Job Title: QC External Sample and Retain Coordinator
We are currently recruiting for an exciting opportunity with a leading multinational pharmaceutical organization. This position is ideal for individuals seeking to join a top-performing company in the industry.
Responsibilities:
* Act as point of contact for QC sample and retain management.
* Manage QC external samples from receipt to shipment, ensuring timely and accurate delivery.
* Manage QC retain samples from receipt to disposal, adhering to current Good Manufacturing Practices (cGMP).

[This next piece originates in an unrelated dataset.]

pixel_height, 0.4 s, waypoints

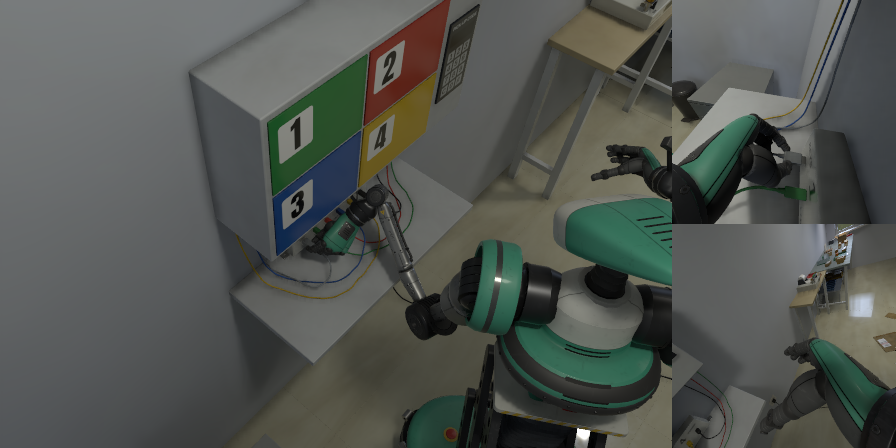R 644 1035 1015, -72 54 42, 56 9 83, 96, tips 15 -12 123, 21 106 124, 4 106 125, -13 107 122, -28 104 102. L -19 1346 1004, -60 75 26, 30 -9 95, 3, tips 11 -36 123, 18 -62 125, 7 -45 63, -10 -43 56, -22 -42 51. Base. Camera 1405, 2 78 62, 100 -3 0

* Understand cGMP related to the QC Laboratory and identify gaps in processes or systems.
* Proficiently use Microsoft Office applications (Outlook, Excel, Word, PowerPoint) and Lab management software system (LIMS).
* Prepare documents and coordinate sample movement within the Warehouse area.
* Review eLogs and/or LIMS to align physical quantities of samples in freezers/refrigerators/lean lifts and sample cages.
* Oversee processes related to sample handling, including freezer/refrigerator clean schedules.
* Support sample management-related non-conformance investigations.
* Support Internal and Regulatory Audits.
* Format, write, and deliver necessary documentation in line with Global Policies, Procedures, and Guidelines, regulatory requirements.
* Support continuous improvement by engaging with the laboratory team during investigations and corrective actions.
* Ensure timely completion of all assigned documents to meet site metric requirements.
* Work collaboratively to drive a safe and compliant culture in Carlow.
* Participate in QC daily tier meetings and ensure effective communication of assigned tasks/projects.
Requirements:
* Bachelor's Degree or higher, preferably in a science-related discipline.
* At least 2 years' GMP experience, ideally in Quality within the Biological and/or Pharmaceutical industry.
* Quality Control experience is preferable.